Parkheuvel restaurant is still in its beautiful riverside location in "Het Park" in Rotterdam. One of the first changes to be made however in 2006 by Erik van Loo was a total refurbishment of the dining room; the old decor had long been considered too austere by many. My last meal at Parkheuvel had been a very long and pleasant lunch in 2003, so I thought it was high time that I should visit the "new" Parkheuvel.
Parkheuvel offers a 4 or 6-course seasonal menu (80/100 Euro), a 5-course tasting menu (105 Euro), an 8 course tasting menu (135 Euro) and a choice from the à la carte menu. We decided to go for the 8 course tasting menu.
With our aperitif, a glass of Pol Roger white foil Brut, we were served 5 appetizers, a crisp sesame canneloni filled with a piccalilli mousse, a lovely "airy" macaron filled with cream cheese and paprika, a sandwich of crisp filo pastry filled with a tomato mousse, a stockfish cheeseburger and some prawn crackers made from tiger prawns and nori.
After this lovely start we were served one pre-starter, baby white asparagus, "Bommeriger" pork belly, ham brunoise, asparagus dressing, jelly and a potato crisp. A nice new take on the traditional Dutch way of serving white asparagus with ham. Tasty white asparagus with slow cooked pork belly and a lovely elegant dressing made from the asparagus cooking juices. I liked that the dish was served at room temperature which gave a certain lightness to the pork belly.
The first course of the tasting menu was oyster, pickled salsify, salsify puree, potato rosti, creme fraiche and Perle Imperial caviar.

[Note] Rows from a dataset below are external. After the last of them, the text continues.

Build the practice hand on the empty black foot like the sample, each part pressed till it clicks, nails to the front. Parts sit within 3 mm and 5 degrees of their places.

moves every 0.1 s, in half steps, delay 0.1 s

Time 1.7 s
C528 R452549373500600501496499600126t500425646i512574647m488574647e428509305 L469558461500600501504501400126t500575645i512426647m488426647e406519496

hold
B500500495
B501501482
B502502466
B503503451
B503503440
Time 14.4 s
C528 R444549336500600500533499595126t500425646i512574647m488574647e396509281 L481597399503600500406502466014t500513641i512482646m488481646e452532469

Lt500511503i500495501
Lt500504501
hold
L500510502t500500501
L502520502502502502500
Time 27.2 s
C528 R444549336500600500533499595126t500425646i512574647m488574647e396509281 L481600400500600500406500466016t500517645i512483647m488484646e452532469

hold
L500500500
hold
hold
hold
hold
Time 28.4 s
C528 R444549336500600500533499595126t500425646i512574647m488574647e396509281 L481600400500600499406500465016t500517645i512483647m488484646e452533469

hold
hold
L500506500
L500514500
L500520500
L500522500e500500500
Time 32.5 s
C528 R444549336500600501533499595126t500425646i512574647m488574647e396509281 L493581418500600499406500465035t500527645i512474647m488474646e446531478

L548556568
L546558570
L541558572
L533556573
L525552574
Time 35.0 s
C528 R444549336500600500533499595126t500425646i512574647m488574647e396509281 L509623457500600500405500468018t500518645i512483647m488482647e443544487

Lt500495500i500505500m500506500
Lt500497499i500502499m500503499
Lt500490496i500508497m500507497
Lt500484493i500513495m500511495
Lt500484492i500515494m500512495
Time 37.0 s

This is one of Van Loo's signature dishes. A beautifully presented dish and a feast for the taste buds. A perfect plumptious Dutch oyster with strips of pickled salsify, wich still had a bite to them and provided the dish with a perfect sweet and sour balance, a crisp potato rosti, creme fraiche and the lovely caviar which intensified the sweet and briny taste of the oyster. I would gladly have devoured a second mouthful.
The next course was composed of a sourdough sandwich of North Sea crab, mint and a lobster mayonnaise and a brown shrimp, potato and mango brandade served with a gazpacho jelly and some 5 year old Pata Negra. A good crispy sourdough sandwich with perfectly dressed crab and a delicious strong-flavoured lobster mayonnaise, balanced perfectly by the mint. The brandade was fabulous and had wonderful meaty flavours and the exquisite clear gazpacho jelly had a beautiful light fennel after taste. A very refined and complex dish which was a good example of Erik van Loo's skill and expertise. Spot on.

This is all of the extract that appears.